Publicado em 29 de janeiro de 2024 por Tribuna da Internet
Elio Gaspari
O Globo/Folha
Não deu outra, 24 horas depois do anúncio do programa Nova Indústria, o presidente do BNDES, Aloizio Mercadante, anunciou que a Viúva poderá botar pelo menos R$ 2 bilhões num projeto de recriação da indústria naval. Assim, a geração de Lula será a única que financiou quatro polos navais. Os três anteriores foram a pique.
Mercadante diz que “nós precisamos fazer navios, já fizemos.” Tem toda razão. No século XVII, na Ilha do Governador, construiu-se o galeão Padre Eterno, que pode ter sido o maior barco do mundo. Na mesma fala o doutor informou: “Tivemos uma indústria pujante de construção naval nos anos 70.” Pujante ela era, mas quebrou. Os polos navais quebram porque quando se lança um novo programa não se revisita a causa da ruína dos anteriores.
POLO DE JK – O primeiro polo naval da segunda metade do século XX foi criado por Juscelino Kubitschek. Afundou, mas uma parte da conta foi para os estaleiros. O segundo polo, “pujante”, surgiu no governo Costa e Silva e cresceu com Ernesto Geisel. Danou-se, mas a conta fez um percurso interessante.
Os bancos que financiavam o plano recebiam papéis avalizados pela Viúva. Era um negócio tão bom que um burocrata deu um chá de cadeira de 40 minutos no banqueiro Leopold Rothschild. A primeira denúncia de que alguns desses contratos eram extorsivos vinha de 1971.
Do outro lado do balcão, os bancos emprestaram a estaleiros que iam mal das pernas. Como os papéis eram garantidos pela Viúva, um só banco brasileiro emprestou 100 milhões de dólares a empresas que iam mal. Em 1984 o polo quebrou, e a Viúva não honrou seus avais. Um armador carioca matou-se.
Depois do naufrágio, o mico dos chamados “papéis podres” foi reciclado, virou moeda real e serviu para arrematar empresas estatais de boa qualidade. Assim, o banqueiro que investiu num mau negócio dos estaleiros protegidos pela Viúva, assenhoreou-se de boas empresas da própria senhora.

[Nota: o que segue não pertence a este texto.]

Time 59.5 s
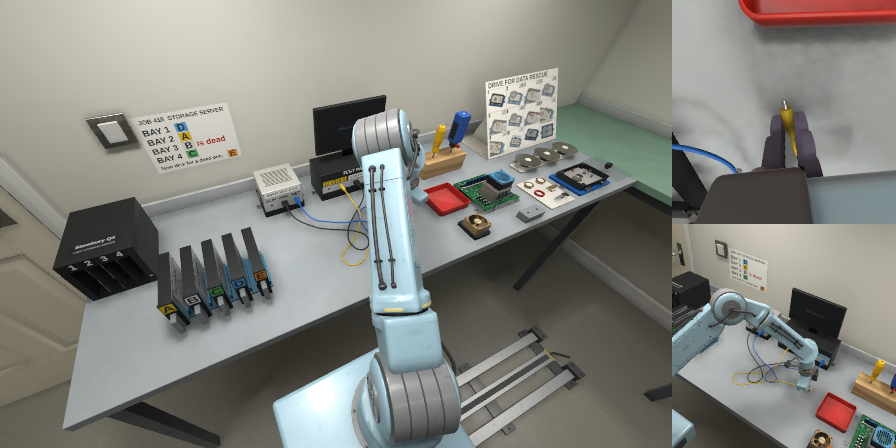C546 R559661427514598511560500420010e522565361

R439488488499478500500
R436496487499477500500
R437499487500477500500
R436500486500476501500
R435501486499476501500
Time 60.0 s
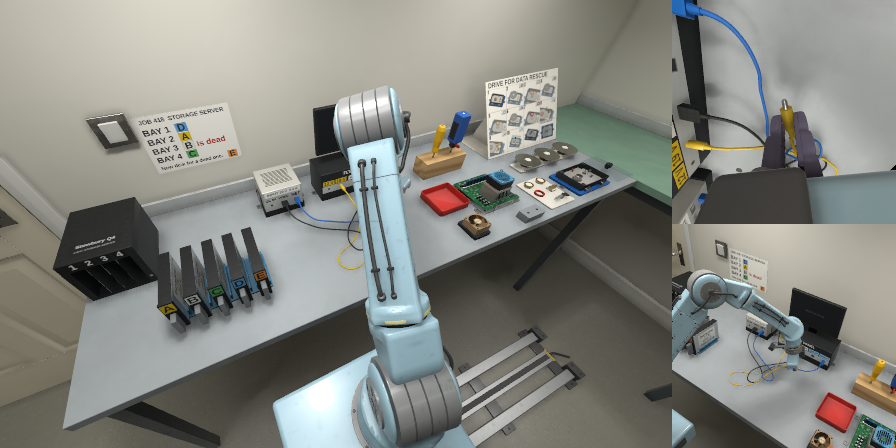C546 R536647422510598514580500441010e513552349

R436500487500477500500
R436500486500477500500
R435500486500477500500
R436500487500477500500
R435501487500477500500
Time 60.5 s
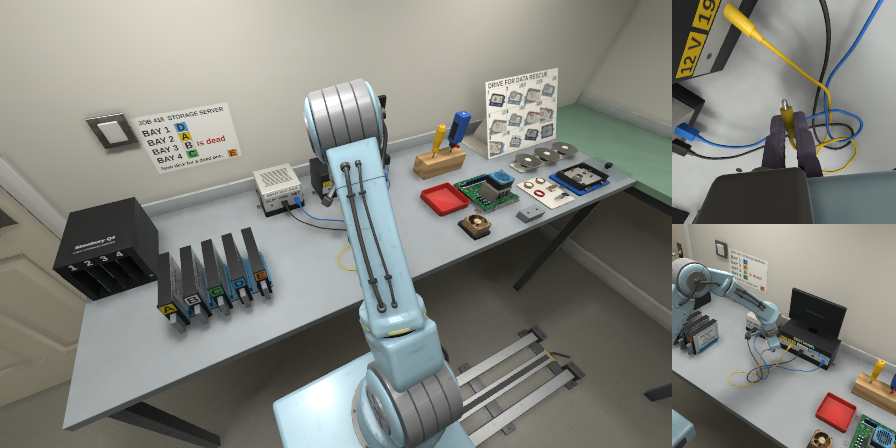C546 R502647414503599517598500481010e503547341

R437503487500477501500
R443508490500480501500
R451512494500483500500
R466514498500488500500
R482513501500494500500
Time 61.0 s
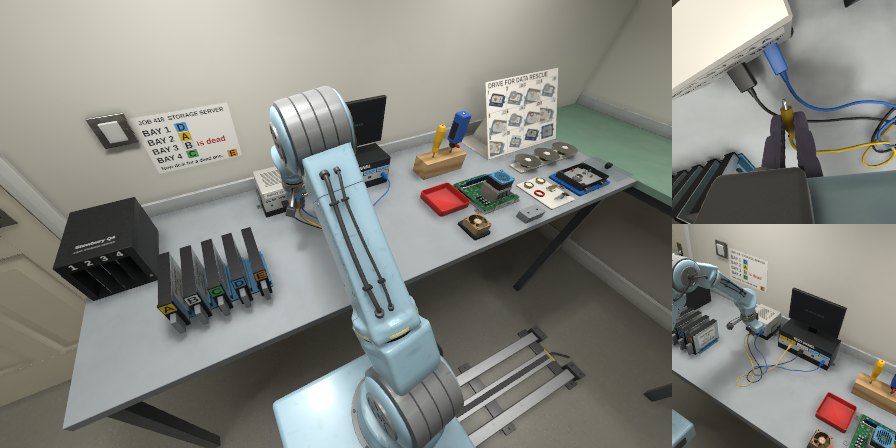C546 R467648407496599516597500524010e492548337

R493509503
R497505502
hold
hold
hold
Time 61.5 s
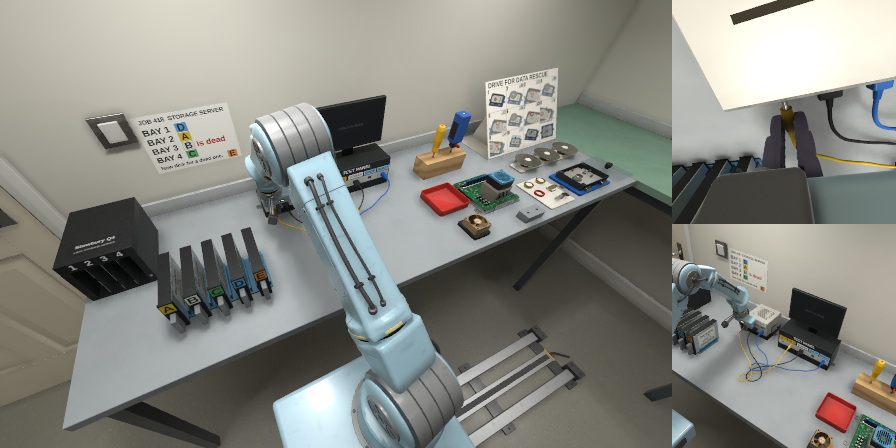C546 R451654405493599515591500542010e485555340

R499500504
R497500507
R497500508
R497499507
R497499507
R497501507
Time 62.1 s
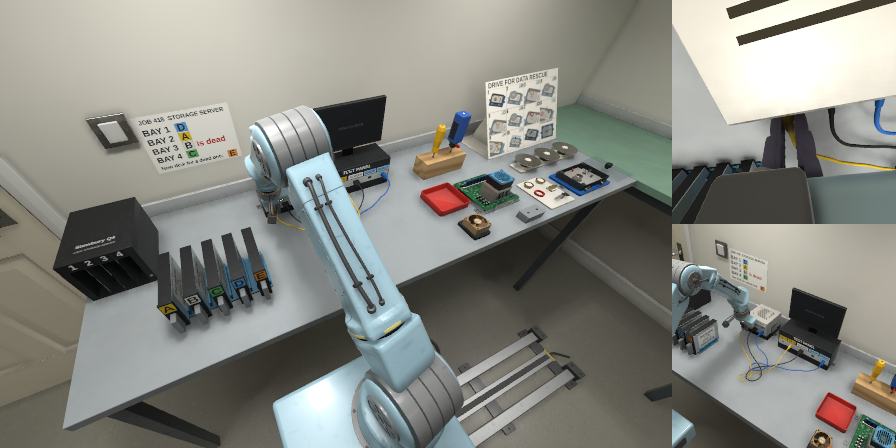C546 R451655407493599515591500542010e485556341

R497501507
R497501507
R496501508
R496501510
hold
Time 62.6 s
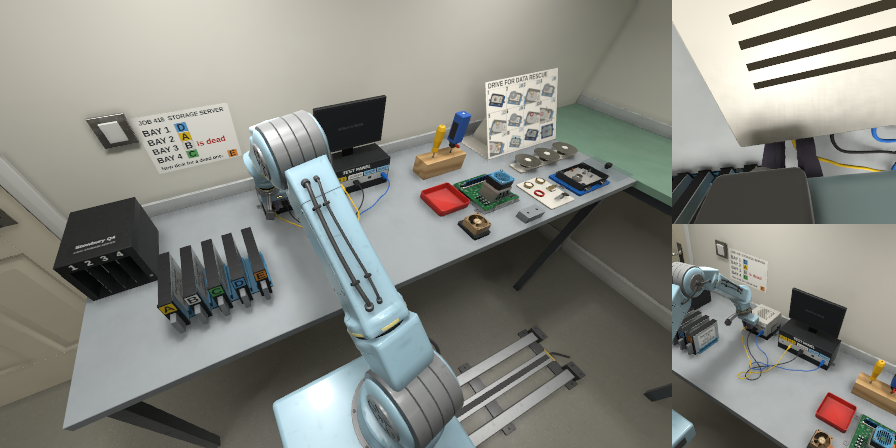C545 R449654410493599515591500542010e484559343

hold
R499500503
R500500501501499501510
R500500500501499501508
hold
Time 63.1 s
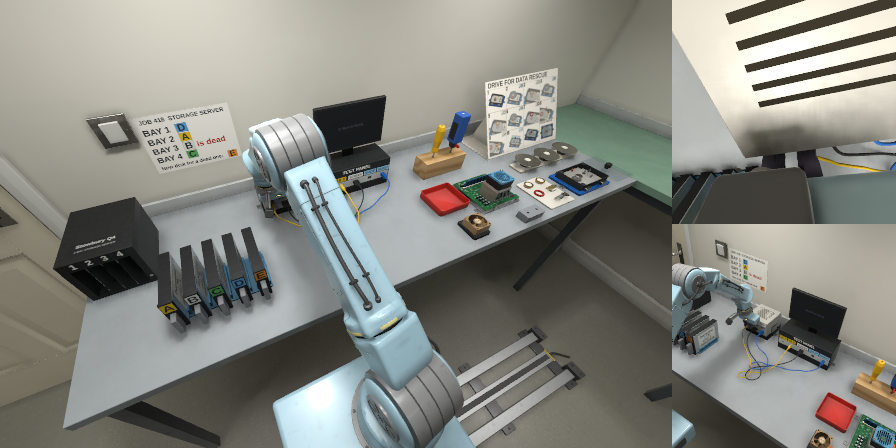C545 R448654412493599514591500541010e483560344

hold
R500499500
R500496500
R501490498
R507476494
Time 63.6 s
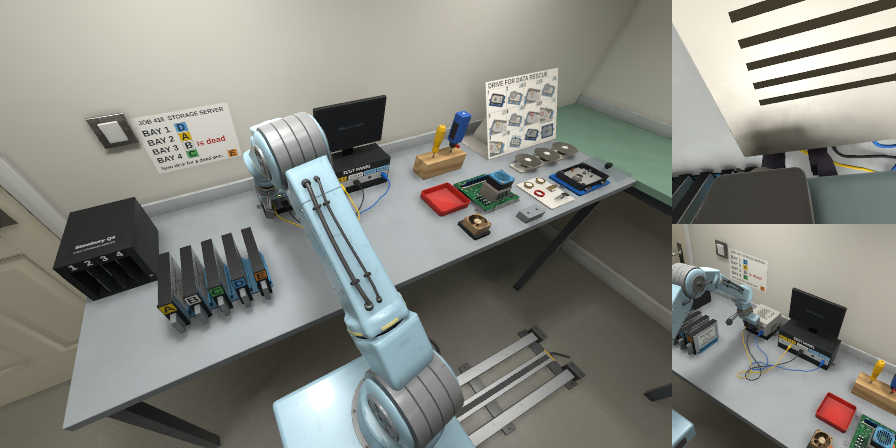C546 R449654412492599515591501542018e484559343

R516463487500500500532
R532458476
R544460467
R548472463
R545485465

MALFEITORIAS – O terceiro polo, de Lula 01, nasceu em 2003 e tinha dois braços. Um construiria navios e o outro daria plataformas marítimas para a Petrobras. A primeira denúncia de malfeitoria partiu em 2004 e veio de José Eduardo Dutra, presidente da Petrobras. Tratava-se de uma disputa na qual estavam de um lado a estatal e a Odebrecht. Do outro, as empreiteiras Camargo e Andrade Gutierrez.
Os estaleiros nacionais tiveram dias de esplendor, chegaram a empregar milhares de pessoas. Criou-se uma empresa para construir dezenas de plataformas oceânicas para a Petrobras e ela se chamou Sete Brasil. Armadores estrangeiros entraram no negócio e chegou-se à gracinha de dar agrément ao presidente de um estaleiro de Cingapura para a função de embaixador de seu país no Brasil.
Na Petrobras, as licitações foram cartelizadas e as encomendas foram superfaturadas. Essa história da Lava-Jato mostrou e acabou em mais de uma dúzia de confissões e cadeias. Uma delas foi a de Antonio Palocci, o ex-ministro da Fazenda de Lula. Ele contou à Polícia Federal que propinas de fornecedores eram canalizadas para o Partido dos Trabalhadores.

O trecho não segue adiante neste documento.